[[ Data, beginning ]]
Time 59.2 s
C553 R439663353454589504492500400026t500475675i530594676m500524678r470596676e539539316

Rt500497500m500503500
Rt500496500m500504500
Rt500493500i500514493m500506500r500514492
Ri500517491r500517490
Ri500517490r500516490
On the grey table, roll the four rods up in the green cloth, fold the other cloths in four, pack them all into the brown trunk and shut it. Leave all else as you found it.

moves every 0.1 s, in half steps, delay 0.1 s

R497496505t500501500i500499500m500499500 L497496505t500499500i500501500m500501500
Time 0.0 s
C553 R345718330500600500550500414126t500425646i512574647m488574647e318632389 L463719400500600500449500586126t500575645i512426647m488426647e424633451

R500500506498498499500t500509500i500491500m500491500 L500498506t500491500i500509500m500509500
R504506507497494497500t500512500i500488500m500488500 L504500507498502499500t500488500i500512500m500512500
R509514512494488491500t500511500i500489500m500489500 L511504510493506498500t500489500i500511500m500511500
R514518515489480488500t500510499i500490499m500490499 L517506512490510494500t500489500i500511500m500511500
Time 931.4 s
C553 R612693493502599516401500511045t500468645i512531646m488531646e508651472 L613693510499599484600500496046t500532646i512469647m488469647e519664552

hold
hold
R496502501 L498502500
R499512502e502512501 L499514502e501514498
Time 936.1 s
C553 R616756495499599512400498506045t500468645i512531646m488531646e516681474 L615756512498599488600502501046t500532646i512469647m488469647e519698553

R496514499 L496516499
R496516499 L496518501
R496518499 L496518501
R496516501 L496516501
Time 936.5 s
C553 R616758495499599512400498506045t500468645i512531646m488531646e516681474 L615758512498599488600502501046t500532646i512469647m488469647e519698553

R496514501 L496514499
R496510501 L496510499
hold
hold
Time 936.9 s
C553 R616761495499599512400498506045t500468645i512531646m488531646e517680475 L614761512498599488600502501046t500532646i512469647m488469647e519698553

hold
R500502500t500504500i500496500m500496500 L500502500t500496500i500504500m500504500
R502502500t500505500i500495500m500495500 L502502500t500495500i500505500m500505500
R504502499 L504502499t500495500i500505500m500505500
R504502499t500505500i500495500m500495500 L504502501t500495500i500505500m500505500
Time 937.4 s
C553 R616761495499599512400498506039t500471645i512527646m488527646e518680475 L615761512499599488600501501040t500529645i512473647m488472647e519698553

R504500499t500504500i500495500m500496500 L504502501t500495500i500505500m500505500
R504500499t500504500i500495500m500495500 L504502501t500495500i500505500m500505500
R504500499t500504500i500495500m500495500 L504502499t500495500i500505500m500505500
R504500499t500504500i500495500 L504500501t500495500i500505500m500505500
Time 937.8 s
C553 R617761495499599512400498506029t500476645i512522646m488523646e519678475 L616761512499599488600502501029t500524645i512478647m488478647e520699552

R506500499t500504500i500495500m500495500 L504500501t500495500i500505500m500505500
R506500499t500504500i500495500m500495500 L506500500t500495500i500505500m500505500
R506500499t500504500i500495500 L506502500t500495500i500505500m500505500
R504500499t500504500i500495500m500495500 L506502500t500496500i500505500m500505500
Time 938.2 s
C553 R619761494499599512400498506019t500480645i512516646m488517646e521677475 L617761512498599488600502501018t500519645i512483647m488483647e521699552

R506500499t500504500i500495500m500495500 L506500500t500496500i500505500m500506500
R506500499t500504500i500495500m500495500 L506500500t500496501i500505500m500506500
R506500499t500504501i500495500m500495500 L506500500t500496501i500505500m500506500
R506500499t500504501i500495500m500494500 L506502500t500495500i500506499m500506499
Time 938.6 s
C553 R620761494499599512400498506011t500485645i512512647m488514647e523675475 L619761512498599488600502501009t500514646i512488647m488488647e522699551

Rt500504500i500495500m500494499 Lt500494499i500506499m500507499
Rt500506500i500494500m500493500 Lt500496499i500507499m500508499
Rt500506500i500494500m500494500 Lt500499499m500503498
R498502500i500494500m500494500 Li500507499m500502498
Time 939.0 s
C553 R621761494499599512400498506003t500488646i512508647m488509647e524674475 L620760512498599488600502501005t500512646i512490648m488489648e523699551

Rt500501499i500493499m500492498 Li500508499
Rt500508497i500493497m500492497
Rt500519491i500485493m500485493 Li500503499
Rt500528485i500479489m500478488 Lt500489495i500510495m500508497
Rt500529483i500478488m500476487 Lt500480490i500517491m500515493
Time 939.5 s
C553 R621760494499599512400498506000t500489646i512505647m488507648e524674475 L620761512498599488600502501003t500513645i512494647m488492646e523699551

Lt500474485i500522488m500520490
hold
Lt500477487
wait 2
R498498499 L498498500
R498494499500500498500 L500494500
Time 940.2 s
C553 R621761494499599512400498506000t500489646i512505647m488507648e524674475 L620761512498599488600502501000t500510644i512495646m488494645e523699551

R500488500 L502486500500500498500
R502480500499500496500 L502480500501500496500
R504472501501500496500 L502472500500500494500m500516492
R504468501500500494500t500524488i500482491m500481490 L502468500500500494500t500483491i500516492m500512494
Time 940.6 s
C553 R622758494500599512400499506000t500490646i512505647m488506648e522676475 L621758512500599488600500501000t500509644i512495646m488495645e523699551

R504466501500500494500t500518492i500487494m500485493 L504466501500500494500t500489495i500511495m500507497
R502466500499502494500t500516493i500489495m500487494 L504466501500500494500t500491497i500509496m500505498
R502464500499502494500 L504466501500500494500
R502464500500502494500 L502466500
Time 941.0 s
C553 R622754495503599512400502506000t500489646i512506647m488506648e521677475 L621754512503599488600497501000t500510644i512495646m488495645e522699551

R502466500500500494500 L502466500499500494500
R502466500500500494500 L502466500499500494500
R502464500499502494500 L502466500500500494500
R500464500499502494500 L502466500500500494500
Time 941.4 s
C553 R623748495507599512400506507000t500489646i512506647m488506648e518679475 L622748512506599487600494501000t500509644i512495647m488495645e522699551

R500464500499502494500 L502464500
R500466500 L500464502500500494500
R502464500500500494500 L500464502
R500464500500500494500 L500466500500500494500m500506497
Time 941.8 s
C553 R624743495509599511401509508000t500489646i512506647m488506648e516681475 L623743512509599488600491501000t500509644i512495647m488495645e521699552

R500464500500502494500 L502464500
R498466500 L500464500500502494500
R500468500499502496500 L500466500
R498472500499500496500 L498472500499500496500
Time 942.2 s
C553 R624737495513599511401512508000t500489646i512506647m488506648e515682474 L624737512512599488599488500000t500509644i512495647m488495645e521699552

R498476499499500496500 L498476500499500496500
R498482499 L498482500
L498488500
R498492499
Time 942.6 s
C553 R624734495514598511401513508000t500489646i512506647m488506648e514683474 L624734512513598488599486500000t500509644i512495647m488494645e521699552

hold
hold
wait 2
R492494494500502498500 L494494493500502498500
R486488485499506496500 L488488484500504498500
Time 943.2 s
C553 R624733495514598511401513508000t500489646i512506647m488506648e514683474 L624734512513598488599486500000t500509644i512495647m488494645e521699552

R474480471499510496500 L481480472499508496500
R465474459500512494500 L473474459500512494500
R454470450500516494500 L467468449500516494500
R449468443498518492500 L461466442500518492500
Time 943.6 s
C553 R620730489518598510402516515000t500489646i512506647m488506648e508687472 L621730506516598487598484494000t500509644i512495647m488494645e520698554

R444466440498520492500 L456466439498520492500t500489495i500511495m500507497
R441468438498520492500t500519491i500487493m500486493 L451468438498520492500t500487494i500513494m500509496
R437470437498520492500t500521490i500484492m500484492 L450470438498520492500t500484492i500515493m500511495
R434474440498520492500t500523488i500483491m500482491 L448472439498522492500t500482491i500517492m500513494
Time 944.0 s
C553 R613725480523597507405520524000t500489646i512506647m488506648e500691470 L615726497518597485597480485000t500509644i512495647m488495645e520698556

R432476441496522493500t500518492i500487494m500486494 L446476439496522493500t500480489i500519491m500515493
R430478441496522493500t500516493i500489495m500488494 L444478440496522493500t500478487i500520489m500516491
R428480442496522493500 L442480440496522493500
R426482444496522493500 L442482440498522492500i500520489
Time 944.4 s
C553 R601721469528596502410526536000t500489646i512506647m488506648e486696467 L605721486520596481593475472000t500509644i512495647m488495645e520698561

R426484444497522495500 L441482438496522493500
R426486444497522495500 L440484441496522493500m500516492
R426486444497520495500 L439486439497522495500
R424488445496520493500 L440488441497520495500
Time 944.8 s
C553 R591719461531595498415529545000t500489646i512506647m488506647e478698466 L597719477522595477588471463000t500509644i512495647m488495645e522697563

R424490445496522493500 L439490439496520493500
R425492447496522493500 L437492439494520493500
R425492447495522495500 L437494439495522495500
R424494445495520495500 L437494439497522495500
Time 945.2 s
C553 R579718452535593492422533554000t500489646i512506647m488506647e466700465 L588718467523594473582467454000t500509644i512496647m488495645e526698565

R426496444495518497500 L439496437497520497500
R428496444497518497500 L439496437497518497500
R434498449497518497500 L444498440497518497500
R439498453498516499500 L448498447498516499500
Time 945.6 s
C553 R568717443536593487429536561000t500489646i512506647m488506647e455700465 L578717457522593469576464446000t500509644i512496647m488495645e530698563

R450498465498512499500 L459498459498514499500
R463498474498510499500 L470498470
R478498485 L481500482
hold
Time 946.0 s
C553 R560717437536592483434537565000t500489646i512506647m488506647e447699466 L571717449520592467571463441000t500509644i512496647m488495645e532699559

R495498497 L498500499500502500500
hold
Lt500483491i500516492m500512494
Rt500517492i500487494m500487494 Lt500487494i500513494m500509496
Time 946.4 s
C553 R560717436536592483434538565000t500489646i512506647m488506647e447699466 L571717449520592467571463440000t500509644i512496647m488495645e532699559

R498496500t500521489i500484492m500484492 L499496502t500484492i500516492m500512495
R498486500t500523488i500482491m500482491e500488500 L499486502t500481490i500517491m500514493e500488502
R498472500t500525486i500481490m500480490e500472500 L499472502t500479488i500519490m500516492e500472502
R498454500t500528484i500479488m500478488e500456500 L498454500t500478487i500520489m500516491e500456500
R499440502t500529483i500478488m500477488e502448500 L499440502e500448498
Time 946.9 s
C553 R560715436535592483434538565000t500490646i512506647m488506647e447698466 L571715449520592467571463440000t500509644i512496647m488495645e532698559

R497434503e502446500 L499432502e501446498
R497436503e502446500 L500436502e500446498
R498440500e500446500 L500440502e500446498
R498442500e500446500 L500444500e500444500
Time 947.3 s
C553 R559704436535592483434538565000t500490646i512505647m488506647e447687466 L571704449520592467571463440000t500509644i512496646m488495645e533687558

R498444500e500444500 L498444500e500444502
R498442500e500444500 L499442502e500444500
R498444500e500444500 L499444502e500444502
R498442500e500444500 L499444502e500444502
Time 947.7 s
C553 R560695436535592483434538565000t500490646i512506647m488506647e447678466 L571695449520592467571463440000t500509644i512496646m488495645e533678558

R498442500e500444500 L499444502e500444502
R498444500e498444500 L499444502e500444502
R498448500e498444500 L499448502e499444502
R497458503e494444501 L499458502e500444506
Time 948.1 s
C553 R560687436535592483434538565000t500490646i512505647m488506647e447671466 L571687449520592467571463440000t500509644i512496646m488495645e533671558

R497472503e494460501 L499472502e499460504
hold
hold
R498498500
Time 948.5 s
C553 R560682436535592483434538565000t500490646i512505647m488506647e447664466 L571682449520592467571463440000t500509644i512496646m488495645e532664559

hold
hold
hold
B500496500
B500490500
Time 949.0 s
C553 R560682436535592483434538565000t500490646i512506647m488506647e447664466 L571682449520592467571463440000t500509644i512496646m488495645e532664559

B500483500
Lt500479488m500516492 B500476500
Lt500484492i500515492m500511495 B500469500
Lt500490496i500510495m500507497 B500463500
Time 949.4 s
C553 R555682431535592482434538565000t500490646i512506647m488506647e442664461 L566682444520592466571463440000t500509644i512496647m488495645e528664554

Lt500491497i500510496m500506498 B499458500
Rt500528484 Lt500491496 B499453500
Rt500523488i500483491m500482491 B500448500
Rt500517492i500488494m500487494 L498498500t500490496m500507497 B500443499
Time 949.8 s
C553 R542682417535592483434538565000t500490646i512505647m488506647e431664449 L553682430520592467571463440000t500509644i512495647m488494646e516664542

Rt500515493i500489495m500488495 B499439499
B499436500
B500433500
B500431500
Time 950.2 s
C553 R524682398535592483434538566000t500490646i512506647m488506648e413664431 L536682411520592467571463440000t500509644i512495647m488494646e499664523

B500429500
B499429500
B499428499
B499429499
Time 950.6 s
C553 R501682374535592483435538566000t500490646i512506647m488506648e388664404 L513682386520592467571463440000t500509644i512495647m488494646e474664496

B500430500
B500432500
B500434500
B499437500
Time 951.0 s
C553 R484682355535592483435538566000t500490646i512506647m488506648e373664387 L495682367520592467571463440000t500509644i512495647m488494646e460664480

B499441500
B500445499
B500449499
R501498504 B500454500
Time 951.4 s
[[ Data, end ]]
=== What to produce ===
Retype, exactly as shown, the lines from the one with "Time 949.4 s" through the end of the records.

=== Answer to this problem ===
Time 949.4 s
C553 R555682431535592482434538565000t500490646i512506647m488506647e442664461 L566682444520592466571463440000t500509644i512496647m488495645e528664554

Lt500491497i500510496m500506498 B499458500
Rt500528484 Lt500491496 B499453500
Rt500523488i500483491m500482491 B500448500
Rt500517492i500488494m500487494 L498498500t500490496m500507497 B500443499
Time 949.8 s
C553 R542682417535592483434538565000t500490646i512505647m488506647e431664449 L553682430520592467571463440000t500509644i512495647m488494646e516664542

Rt500515493i500489495m500488495 B499439499
B499436500
B500433500
B500431500
Time 950.2 s
C553 R524682398535592483434538566000t500490646i512506647m488506648e413664431 L536682411520592467571463440000t500509644i512495647m488494646e499664523

B500429500
B499429500
B499428499
B499429499
Time 950.6 s
C553 R501682374535592483435538566000t500490646i512506647m488506648e388664404 L513682386520592467571463440000t500509644i512495647m488494646e474664496

B500430500
B500432500
B500434500
B499437500
Time 951.0 s
C553 R484682355535592483435538566000t500490646i512506647m488506648e373664387 L495682367520592467571463440000t500509644i512495647m488494646e460664480

B499441500
B500445499
B500449499
R501498504 B500454500
Time 951.4 s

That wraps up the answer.